超音波探傷では厚さのある対象物内部を検査可能

超音波探傷では、人間の耳では聞くことができない高い音を利用して、対象物の状態を把握する方法です。

その手法は潜水艦・船舶探知や魚群探知機、医療用のエコー検査などにも応用されている方法となります。超音波を活用する方法の優れた点は、信頼性のある検査結果を得ることができる点で、様々なジャンルの検査に応用しやすいメリットが存在します。

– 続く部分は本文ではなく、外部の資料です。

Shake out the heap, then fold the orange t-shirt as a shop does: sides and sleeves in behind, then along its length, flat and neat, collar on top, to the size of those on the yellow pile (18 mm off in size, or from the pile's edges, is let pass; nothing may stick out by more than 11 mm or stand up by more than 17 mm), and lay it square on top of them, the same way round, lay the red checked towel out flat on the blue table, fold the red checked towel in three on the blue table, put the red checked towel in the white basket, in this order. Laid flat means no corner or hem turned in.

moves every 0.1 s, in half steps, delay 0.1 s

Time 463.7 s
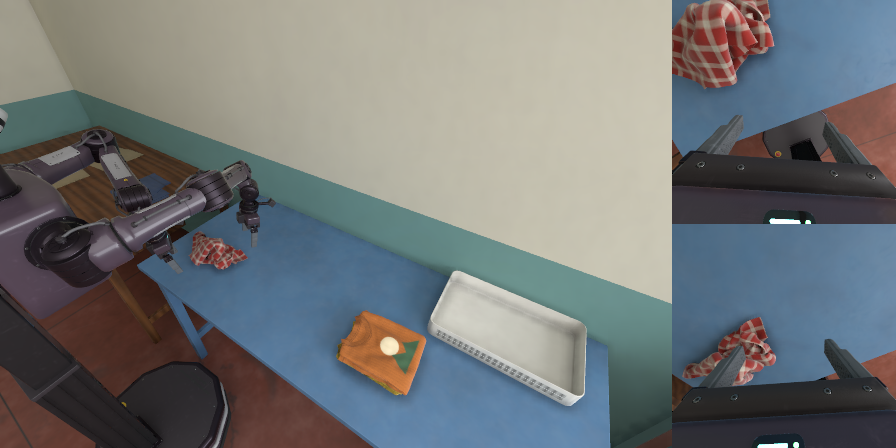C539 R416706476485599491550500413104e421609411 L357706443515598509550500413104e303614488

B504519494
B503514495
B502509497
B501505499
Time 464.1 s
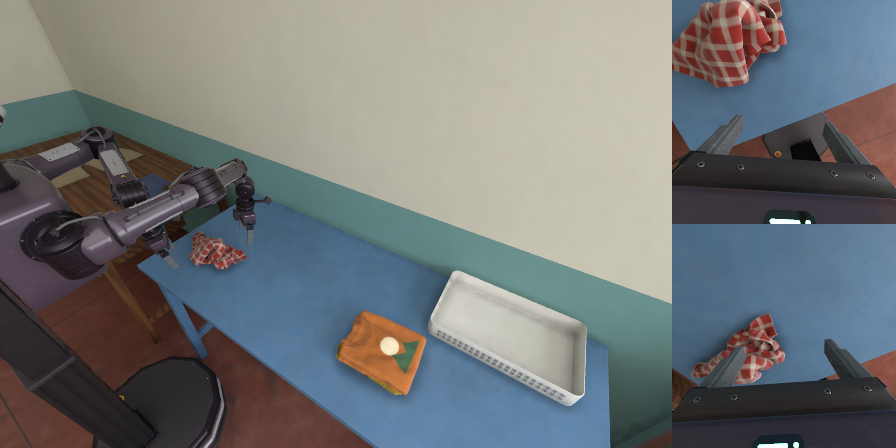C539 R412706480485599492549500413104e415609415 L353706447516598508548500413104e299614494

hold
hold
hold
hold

超音波探傷の原理は、物質ごとに音の伝わる速度が異なる点、物質と物質の境界で反射する特徴を持っていて、その音波の伝わり方で検査を行うことができるとするものです。検査の対象物に厚さが存在する場合、その超音波を対象物に当てることで内部に異変があれば伝わり方が異変となって表現されるため、それによって異常を探し出すことができます。

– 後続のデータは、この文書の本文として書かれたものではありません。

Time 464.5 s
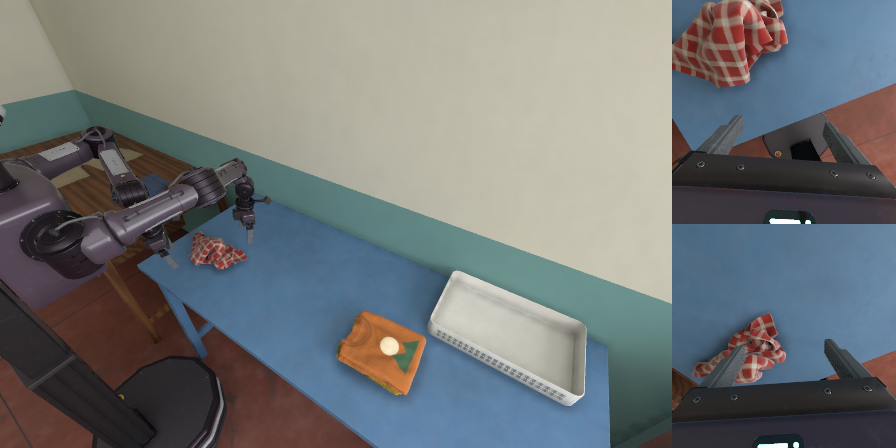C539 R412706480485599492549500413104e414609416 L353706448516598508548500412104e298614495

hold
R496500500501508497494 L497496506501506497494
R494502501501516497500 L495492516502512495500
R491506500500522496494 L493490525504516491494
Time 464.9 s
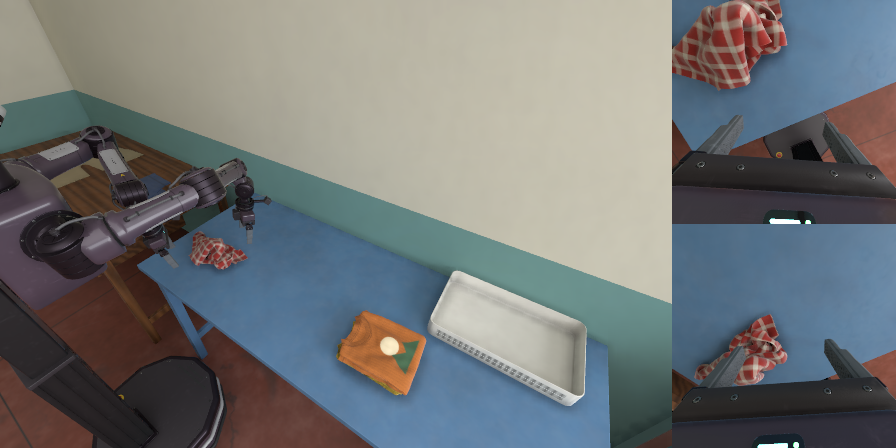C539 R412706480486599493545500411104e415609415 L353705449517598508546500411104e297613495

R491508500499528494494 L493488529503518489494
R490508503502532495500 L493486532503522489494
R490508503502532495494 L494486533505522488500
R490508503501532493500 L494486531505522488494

特に建物などの外壁の異常を探し出す上では、超音波探傷の技術が有効で目視や打診では捉えにくい異常さを見つけ出すことが可能です。建物の厚さがある壁の中身の状態などを逐一把握する上でも優れており、見つけにくい場所の異常を的確に捉えるメリットが存在します。

従って建設業界などでも信用を確保した検査を行いたい場合には超音波検査が推奨される程です。非破壊検査の頂点を行くのが超音波探傷でより綿密な検査にも貢献しています。

ちなみに超音波探傷で活用される超音波の種類については縦波と横波の二つの波を活用することが多いです。伝わり方も物質によって全然違ってくることになるため、どういった素材の検査を行うのかと一つ一つの素材の伝わる速度をあらかじめ理解しておく必要があります。